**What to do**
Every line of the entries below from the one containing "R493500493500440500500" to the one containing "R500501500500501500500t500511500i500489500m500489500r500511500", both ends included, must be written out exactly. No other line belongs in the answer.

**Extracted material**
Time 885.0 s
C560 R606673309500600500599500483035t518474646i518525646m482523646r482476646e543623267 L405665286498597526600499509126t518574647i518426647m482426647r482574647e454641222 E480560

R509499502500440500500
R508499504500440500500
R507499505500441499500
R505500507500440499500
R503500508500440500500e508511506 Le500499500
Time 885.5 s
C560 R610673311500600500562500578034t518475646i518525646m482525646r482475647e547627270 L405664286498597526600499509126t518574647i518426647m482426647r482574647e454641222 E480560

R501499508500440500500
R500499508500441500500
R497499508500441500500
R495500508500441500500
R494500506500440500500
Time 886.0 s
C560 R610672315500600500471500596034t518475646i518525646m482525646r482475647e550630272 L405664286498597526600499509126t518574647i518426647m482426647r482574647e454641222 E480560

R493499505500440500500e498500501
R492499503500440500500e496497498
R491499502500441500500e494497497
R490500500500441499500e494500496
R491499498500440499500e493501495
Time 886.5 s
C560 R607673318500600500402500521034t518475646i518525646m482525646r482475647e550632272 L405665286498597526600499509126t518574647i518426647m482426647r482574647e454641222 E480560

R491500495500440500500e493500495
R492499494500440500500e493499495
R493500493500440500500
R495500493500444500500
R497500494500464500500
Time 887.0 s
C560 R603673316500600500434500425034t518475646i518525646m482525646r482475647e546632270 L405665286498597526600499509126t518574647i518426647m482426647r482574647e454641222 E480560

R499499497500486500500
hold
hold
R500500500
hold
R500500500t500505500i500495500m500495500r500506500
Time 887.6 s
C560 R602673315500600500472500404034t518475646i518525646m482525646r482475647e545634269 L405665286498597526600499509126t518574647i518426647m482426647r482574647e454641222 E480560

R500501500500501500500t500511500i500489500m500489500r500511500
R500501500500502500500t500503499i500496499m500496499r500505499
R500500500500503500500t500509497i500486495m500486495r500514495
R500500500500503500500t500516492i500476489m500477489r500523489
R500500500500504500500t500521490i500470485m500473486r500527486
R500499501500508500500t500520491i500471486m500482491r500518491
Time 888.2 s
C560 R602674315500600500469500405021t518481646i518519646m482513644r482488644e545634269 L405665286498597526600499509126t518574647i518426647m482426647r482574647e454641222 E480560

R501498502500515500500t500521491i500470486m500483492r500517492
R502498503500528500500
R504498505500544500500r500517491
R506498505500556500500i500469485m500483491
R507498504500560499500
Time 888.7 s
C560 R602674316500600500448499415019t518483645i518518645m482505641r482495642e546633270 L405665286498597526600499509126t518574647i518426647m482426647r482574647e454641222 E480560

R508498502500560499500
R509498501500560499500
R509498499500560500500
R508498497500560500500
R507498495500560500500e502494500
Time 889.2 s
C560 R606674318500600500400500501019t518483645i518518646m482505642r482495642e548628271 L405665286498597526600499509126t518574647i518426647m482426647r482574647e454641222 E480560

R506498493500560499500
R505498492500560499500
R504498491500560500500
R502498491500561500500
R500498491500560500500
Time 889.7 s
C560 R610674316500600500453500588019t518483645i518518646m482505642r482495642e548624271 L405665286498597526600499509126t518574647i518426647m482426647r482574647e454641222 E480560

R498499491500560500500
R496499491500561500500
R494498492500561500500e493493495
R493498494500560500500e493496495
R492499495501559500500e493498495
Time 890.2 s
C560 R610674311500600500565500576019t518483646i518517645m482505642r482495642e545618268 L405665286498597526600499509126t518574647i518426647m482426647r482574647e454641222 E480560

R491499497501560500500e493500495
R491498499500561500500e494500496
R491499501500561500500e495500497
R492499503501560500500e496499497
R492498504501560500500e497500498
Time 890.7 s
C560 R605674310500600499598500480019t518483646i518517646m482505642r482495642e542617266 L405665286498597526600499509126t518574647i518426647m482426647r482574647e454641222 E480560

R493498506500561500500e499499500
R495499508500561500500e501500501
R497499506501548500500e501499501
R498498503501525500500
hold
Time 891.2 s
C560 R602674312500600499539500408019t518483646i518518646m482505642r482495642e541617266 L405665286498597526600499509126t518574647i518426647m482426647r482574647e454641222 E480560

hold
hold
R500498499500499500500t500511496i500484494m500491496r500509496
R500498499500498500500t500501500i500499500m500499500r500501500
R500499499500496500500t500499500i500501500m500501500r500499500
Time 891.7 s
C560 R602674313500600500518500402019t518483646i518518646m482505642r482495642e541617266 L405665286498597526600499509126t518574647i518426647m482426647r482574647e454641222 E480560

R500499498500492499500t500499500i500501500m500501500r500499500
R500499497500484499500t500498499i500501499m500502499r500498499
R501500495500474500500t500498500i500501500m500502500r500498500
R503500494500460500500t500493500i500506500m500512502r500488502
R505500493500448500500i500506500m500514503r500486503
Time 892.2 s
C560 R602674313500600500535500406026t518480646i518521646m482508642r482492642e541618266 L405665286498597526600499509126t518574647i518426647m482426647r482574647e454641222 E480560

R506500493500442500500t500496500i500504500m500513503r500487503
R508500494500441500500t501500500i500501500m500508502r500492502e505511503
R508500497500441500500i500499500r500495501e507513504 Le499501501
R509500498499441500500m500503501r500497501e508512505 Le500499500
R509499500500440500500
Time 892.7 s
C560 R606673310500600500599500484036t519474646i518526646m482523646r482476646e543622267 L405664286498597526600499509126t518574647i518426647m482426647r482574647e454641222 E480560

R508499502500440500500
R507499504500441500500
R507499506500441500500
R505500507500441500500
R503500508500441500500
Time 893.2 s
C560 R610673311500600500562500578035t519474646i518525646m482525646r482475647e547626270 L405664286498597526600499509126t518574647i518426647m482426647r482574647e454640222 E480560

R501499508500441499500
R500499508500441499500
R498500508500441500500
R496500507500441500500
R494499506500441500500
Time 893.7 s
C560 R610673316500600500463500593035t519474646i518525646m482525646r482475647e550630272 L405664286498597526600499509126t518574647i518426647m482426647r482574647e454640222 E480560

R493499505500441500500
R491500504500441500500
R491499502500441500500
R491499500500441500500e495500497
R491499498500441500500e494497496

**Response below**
R493500493500440500500
R495500493500444500500
R497500494500464500500
Time 887.0 s
C560 R603673316500600500434500425034t518475646i518525646m482525646r482475647e546632270 L405665286498597526600499509126t518574647i518426647m482426647r482574647e454641222 E480560

R499499497500486500500
hold
hold
R500500500
hold
R500500500t500505500i500495500m500495500r500506500
Time 887.6 s
C560 R602673315500600500472500404034t518475646i518525646m482525646r482475647e545634269 L405665286498597526600499509126t518574647i518426647m482426647r482574647e454641222 E480560

R500501500500501500500t500511500i500489500m500489500r500511500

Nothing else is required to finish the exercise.